La reconnaissance d'une affection inscrite au tableau 8 ouvre droit à la présomption d'origine professionnelle (article L. 461-1 al. 2 du Code de la sécurité sociale) : dès lors que les trois conditions du tableau sont remplies (désignation médicale + délai de prise en charge + exposition aux ciments en milieu professionnel), le caractère professionnel est acquis sans que la victime ait à prouver le lien de causalité.

Étape 1 — Certificat médical initial (CMI)
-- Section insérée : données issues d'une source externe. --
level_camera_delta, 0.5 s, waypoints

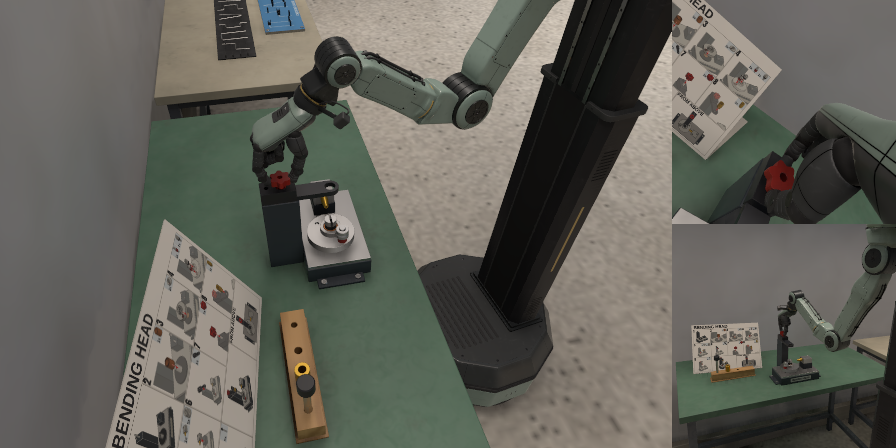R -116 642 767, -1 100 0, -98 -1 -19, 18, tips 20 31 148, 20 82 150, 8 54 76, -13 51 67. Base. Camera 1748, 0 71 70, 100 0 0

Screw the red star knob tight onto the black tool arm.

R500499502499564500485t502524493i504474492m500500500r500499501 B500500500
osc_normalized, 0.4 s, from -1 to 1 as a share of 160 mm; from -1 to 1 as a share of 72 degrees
Le médecin (généraliste, dermatologue, médecin du travail, ophtalmologiste pour les atteintes oculaires) établit un certificat médical initial mentionnant explicitement le tableau 8 et l'affection visée (ex. : « dermite eczématiforme — tableau 8 RG »). Pour les eczémas, la confirmation par tests épicutanés au dichromate de potassium 0,5 % est fortement recommandée : elle est exigée par le tableau pour les dermites eczématiformes ne récidivant pas spontanément à la réexposition.

Étape 2 — Déclaration à la CPAM

La victime adresse à sa CPAM le formulaire Cerfa S6100 « Déclaration de maladie professionnelle », accompagné des deux premiers volets du CMI et de l'attestation de salaire de l'employeur. Délai de prescription : 2 ans à compter de la date du CMI (article L. 461-5 CSS).

Étape 3 — Instruction

La CPAM ouvre une enquête contradictoire. Elle dispose de 120 jours à compter de la réception du dossier complet pour rendre sa décision (article R. 461-9 CSS), avec possibilité d'extension à 240 jours si le dossier nécessite des investigations complémentaires (notamment expertise dermatologique). L'employeur reçoit le dossier et peut le consulter pendant 10 jours.

Étape 4 — Le cas échéant : CRRMP

Si une condition du tableau n'est pas remplie (délai de prise en charge dépassé, absence de test épicutané confirmant l'allergie), le dossier est transmis au Comité régional de reconnaissance des maladies professionnelles (CRRMP). Le CRRMP examine si la maladie est « directement causée par le travail habituel de la victime » (article L. 461-1 al. 4 CSS). Sa décision s'impose à la CPAM.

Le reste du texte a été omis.